US Societies Lay Out Requirements for Transcatheter Tricuspid Valve Procedures

The transcatheter tricuspid valve space has moved from experimental to mainstream as FDA‑approved devices like Evoque and TriClip address a patient population with limited medical options. Industry analysts project double‑digit growth in TTVI volumes over the next five years, driven by an aging demographic and rising prevalence of severe tricuspid regurgitation. However, the rapid expansion has outpaced systematic oversight, prompting professional societies to codify best‑practice thresholds that safeguard outcomes while preserving access for high‑need centers.
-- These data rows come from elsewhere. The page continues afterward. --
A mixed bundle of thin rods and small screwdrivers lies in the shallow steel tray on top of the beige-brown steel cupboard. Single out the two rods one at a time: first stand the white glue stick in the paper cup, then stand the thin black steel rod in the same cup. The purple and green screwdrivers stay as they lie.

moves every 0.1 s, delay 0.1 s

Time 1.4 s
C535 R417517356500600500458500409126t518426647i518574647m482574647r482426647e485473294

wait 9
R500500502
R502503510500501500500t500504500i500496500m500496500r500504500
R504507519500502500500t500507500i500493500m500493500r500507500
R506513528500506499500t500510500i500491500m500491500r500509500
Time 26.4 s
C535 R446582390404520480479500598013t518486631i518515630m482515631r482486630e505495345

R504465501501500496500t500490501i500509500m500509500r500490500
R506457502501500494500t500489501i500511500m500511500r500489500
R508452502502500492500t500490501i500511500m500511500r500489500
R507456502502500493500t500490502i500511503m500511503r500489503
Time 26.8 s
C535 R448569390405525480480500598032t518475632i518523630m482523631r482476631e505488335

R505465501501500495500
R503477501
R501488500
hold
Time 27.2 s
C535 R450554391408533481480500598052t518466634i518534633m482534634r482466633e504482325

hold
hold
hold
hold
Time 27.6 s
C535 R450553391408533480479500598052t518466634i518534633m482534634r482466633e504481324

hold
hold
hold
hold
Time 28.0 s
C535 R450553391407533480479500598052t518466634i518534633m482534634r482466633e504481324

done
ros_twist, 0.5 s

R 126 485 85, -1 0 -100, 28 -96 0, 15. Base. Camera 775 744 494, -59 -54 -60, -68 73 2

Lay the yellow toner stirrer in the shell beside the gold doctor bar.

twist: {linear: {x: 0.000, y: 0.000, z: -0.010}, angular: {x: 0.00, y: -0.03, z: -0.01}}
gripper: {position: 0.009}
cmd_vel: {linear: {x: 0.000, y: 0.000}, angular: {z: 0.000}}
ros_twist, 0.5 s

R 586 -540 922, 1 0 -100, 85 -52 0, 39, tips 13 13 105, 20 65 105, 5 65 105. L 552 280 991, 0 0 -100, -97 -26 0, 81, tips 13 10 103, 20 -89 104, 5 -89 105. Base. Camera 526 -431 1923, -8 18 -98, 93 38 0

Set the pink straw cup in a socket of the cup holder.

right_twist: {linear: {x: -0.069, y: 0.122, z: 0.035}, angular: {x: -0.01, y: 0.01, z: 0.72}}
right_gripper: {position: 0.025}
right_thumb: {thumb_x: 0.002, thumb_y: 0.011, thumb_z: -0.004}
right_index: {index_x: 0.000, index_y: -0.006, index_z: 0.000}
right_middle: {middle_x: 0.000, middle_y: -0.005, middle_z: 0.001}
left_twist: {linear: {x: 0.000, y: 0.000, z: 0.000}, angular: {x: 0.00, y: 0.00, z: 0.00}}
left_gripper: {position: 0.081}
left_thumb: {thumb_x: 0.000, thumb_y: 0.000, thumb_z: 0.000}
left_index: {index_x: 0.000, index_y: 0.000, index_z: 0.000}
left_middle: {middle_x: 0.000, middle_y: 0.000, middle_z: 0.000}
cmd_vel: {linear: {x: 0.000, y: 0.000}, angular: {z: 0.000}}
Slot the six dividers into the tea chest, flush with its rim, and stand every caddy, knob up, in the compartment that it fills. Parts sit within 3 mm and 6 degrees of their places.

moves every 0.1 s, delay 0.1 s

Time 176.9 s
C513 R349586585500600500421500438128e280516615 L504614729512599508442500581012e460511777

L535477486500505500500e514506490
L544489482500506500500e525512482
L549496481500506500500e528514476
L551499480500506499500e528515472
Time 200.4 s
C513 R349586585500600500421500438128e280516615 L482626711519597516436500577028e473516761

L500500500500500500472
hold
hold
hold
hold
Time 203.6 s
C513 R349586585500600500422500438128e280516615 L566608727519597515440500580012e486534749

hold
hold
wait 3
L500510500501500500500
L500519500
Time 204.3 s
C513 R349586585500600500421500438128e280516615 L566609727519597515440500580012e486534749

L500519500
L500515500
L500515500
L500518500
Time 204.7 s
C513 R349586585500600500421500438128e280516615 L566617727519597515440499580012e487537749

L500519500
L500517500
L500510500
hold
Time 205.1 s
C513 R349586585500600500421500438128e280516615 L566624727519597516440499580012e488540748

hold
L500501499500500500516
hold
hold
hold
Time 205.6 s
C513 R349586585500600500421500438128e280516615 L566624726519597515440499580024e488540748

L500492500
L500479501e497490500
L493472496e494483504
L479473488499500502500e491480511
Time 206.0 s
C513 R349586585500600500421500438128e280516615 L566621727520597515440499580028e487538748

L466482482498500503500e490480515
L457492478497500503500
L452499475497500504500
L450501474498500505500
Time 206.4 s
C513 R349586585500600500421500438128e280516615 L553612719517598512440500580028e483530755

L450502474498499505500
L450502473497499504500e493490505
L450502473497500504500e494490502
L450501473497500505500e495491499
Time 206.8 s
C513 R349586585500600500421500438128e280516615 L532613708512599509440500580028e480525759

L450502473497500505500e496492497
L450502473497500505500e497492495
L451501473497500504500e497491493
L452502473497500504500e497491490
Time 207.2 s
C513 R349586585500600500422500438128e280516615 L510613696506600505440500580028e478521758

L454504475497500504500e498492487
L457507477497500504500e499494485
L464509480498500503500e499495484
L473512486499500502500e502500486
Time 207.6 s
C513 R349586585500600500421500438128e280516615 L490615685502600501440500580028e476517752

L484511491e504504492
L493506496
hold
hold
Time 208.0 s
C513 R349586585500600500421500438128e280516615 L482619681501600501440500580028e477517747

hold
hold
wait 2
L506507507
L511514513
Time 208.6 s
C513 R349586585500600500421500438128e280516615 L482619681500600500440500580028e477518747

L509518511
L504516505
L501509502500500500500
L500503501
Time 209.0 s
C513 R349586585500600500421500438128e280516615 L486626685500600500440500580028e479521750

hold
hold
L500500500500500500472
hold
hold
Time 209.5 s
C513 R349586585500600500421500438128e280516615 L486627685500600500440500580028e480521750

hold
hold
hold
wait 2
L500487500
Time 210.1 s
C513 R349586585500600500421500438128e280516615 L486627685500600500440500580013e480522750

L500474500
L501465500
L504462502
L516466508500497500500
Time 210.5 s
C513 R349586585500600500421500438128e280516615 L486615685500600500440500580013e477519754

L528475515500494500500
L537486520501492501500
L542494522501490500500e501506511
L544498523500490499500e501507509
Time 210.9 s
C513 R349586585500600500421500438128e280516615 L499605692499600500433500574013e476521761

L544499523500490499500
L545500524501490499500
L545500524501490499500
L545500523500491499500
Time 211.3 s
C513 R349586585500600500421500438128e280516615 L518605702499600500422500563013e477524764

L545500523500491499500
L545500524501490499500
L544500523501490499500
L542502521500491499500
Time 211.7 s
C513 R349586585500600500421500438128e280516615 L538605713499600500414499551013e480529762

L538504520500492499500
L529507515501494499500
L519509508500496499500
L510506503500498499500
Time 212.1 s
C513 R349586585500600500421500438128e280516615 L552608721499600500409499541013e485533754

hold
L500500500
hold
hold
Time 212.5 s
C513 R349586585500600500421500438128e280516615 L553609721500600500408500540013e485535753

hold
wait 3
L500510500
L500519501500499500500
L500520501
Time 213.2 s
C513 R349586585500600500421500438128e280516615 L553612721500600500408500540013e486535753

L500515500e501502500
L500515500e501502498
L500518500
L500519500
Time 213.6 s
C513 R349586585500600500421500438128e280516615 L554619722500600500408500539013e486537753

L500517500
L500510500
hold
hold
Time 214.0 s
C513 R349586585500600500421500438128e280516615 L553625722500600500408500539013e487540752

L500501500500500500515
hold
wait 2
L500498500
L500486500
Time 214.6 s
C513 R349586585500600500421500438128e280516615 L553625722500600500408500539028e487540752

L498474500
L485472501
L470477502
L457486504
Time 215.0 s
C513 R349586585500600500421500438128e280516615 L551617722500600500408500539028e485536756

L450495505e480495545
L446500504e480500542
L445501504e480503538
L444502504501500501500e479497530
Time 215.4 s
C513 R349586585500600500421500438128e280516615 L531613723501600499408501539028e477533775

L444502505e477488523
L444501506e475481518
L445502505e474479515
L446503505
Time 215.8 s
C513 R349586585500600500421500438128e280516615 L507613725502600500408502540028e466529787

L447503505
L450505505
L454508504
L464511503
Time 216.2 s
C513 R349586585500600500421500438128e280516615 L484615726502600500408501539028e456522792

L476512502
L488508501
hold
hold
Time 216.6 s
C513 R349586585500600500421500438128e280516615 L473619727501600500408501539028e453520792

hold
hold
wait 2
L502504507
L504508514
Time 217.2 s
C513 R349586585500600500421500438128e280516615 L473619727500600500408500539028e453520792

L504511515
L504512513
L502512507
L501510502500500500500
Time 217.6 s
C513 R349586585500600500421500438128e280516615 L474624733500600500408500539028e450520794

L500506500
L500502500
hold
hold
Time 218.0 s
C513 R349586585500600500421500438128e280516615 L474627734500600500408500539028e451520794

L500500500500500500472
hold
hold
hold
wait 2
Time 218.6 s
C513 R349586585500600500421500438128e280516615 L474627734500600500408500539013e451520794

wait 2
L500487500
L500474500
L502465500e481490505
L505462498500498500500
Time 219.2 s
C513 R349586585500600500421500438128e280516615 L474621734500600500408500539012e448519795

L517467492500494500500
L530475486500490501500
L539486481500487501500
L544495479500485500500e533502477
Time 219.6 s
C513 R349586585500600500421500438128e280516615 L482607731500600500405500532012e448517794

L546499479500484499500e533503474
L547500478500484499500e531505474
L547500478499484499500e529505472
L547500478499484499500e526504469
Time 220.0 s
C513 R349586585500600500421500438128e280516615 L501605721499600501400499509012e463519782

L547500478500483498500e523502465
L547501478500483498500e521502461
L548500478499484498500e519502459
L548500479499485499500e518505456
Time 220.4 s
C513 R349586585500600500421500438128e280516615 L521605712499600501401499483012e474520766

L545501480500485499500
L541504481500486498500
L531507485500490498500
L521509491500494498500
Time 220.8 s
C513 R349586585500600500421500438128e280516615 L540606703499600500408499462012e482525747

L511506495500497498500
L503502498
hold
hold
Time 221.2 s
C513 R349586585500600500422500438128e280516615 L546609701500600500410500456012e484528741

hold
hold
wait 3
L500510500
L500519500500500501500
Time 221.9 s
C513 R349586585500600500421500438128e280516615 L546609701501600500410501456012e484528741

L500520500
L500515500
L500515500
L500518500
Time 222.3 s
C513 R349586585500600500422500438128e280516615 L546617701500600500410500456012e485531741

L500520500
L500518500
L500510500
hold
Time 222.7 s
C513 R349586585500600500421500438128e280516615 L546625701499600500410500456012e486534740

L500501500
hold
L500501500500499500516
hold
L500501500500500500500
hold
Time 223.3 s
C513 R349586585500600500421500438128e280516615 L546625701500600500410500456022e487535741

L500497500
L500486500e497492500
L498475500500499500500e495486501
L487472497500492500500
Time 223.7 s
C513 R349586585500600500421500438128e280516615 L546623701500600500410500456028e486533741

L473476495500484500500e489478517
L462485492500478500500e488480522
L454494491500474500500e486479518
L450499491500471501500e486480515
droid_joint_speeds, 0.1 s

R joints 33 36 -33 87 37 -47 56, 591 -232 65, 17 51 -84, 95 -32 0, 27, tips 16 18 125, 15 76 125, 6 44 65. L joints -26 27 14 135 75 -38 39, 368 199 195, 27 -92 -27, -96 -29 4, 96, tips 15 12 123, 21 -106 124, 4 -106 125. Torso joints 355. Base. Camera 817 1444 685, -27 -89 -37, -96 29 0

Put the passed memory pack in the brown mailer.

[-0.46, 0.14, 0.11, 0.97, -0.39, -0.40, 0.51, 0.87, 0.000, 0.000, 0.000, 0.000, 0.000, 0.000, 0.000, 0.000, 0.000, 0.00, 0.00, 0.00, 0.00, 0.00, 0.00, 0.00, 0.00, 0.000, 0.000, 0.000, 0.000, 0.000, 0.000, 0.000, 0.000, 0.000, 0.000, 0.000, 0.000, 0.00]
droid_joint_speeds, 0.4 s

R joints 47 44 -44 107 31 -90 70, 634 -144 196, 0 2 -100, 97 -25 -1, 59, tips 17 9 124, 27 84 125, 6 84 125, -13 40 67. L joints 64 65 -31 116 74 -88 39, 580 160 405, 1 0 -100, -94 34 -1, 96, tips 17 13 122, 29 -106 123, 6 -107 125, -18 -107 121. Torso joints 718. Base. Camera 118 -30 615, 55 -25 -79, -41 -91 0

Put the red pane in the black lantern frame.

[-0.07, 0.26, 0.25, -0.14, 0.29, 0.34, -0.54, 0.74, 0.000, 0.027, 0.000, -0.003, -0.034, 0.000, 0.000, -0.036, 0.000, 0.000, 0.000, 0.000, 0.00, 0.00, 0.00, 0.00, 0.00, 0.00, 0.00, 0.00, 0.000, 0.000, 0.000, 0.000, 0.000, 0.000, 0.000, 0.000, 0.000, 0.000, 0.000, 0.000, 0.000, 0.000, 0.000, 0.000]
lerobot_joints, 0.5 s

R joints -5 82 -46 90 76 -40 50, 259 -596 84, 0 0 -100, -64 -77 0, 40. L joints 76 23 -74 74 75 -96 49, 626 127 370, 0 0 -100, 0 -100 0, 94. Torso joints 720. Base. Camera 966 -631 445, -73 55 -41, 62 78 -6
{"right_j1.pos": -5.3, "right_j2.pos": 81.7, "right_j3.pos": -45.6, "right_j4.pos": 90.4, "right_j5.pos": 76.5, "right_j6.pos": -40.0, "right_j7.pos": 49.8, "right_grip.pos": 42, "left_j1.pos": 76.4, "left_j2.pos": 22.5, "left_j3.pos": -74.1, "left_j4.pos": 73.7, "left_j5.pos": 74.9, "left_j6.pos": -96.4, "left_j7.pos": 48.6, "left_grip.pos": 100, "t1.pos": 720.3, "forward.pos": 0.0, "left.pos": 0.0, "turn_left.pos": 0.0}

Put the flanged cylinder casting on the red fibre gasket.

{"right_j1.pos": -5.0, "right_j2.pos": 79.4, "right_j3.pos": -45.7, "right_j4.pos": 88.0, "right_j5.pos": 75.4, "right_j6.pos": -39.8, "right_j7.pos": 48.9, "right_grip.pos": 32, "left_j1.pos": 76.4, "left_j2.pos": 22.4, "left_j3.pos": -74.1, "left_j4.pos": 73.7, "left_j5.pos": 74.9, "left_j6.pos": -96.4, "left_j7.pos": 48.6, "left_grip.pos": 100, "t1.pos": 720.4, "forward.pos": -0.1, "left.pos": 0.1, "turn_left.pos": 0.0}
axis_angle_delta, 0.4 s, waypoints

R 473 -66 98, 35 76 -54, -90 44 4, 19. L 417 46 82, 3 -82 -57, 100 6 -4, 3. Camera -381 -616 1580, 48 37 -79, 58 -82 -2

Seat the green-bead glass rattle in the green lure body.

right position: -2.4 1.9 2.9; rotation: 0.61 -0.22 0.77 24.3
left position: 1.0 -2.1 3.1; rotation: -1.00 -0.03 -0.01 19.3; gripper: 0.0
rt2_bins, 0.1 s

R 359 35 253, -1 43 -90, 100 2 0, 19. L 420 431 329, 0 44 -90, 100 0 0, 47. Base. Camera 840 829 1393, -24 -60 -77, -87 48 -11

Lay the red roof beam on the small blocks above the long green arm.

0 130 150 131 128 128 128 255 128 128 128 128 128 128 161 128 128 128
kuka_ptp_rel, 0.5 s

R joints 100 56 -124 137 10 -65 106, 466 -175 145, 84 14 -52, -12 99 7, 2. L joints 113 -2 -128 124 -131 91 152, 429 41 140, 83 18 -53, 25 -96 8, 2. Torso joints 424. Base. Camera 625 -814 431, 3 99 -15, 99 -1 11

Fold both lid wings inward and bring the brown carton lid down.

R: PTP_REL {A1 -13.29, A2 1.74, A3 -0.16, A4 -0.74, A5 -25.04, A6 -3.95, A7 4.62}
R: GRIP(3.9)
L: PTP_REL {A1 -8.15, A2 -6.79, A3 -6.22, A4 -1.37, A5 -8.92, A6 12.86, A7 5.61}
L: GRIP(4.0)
The consensus document lays out concrete volume benchmarks that align with data from the STS Adult Cardiac Surgery Database and the TVT Registry. Hospitals must demonstrate robust structural programs—at least 50 open‑heart surgeries and 20 tricuspid surgeries in recent years—while operators need a track record of 50 structural cases, including 20 TEER procedures, before launching a TTVI service. A multidisciplinary heart team, encompassing interventional cardiology, cardiac surgery, electrophysiology, and advanced imaging, is required for each case, ensuring comprehensive patient evaluation and procedural expertise.

CMS’s decision to reimburse TTVI under a coverage‑with‑evidence‑development (CED) pathway adds a regulatory incentive for institutions to meet these standards. Mandatory reporting to the TVT Registry will generate real‑world safety and efficacy data, informing future guideline updates and payer policies. As quality metrics—such as 30‑day mortality, procedural complications, and one‑year rehospitalization—become integral to program accreditation, hospitals that invest early in meeting the outlined criteria are likely to capture market share and position themselves as leaders in this emerging therapeutic arena.